AnsweredAssumed Answered

Suggestions for an Algorithm for Assigning Values Based on Spatial Proximity

Question asked by rfairhur24 Champion on May 3, 2018
Latest reply on May 7, 2018 by rfairhur24

I am trying to come up with an algorithm that can handle the problem of assigning the values of an attribute of a set of polygon features in one feature class to the set of polygon features in another feature class based on proximity.  I can conceive of several ways to approach this problem using Python and/or Geoprocessing tools, but I need to optimize the final algorithm for performance.  I am hoping for python coding or geoprocessing suggestions that could accomplish each step in the best order to achieve the greatest overall efficiency and speed.  The suggestions do not have to tackle the whole problem and can be focused on any part, but I am laying out the complete problem so each step can be seen in light of the overall goal of the algorithm.


Assume I have two polygon feature classes named FC_A and FC_B which have two attribute fields called Case_Field and Value_Field in both feature classes.  The following conditions must be met for the algorithm to reach a solution:


1. All conditions listed below should only consider and compare the set of features that have a common Case_Field value in both FC_A and FC_B and if the set of features is not limited to a single Case_Field value then the number of overlapping features in both feature classes is massive.

2. A solution is only reached when every unique value in the Value_Field of FC_A has been be assigned to at least one feature in FC_B and all of the features in FC_B have been assigned a value in the Value_Field from the set of unique values in FC_A.

3. The total number of unique values in Value_Field in FC_A must be equal to or less than the number of features in FC_B to be analyzed by this algorithm, otherwise the set of features associated with that Case_Field value will be ignored.

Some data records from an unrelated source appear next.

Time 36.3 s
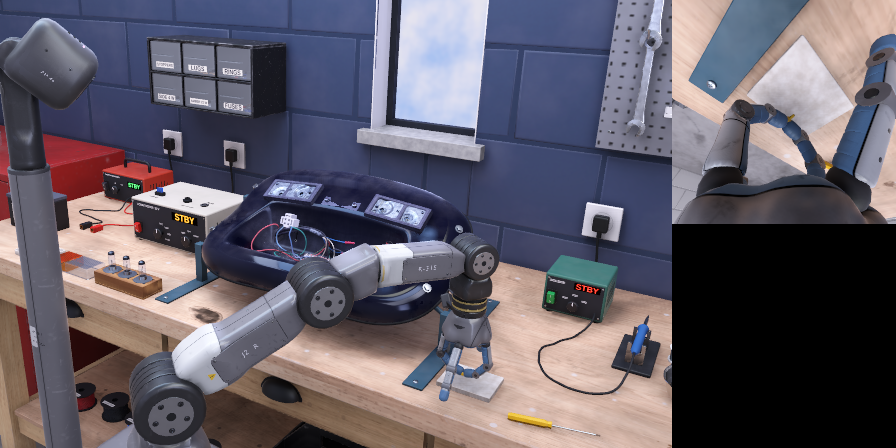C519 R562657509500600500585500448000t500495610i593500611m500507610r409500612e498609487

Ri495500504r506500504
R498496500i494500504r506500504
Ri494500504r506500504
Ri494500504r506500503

4. If a feature in FC_A does not overlap any of the features in FC_B the value in Value_Field of FC_A must be assigned to the closest feature in FC_B, provided that the FC_B feature has not previously been assigned a value from FC_A to satisfy this condition.

5. Any feature in FC_B that is overlapped partially or completely by only one feature in FC_A will be assigned the value from the FC_A  feature that overlaps it, provided that the FC_B feature has not already been assigned a value to satisfy condition 4 above.

6. Any feature in FC_B that has portions overlapped by two or more features in FC_A will be assigned the value from the FC_A feature that overlaps its centroid or that is closest to its centroid if the centroid is not overlapped, provided that the FC_B feature has not already been assigned a value to satisfy condition 4 above.


An illustration of the problem is shown below for one of the sets of features in FC_A and FC_B that all share a common Case_Field value.  The polygons with a grey fill and a colored outline are in FC_A and are labeled with the value stored in the Value_Field.  The polygons that are colored light purple are in FC_B and have Null in the Value_Field.  (Note: some of the values in the Value_Field of FC_A are actually associated with many polygons, but they should all be treated as a single dissolved polygon for the purposes of this algorithm.)

Input Polygons for a given Case Value in FC_A and FC_B

The solution should look something like the output below.  The FC_B fill and the FC_A outline have been assigned the same color for each value in the Value_Field

Output of FC_A and FC_B solution

Notice that values from the polygons in FC_A that do not overlap any of the polygons in FC_B have still been assigned to one of the FC_B polygons.  I did this manually, so I may not have chosen the closest polygon to satisfy condition 4, but I would expect the algorithm to chose the closest polygon.


If it turns out that after fully optimizing the steps that evaluate spatial proximity those steps would take 5 or more minutes to reach the solution of the sample problem above, I would probably end up settling for a solution that only satisfies conditions 1 through 3 using the fastest python algorithm that can randomly distribute the values from FC_A into FC_B.  However, I prefer a solution that takes the spatial relationship into account.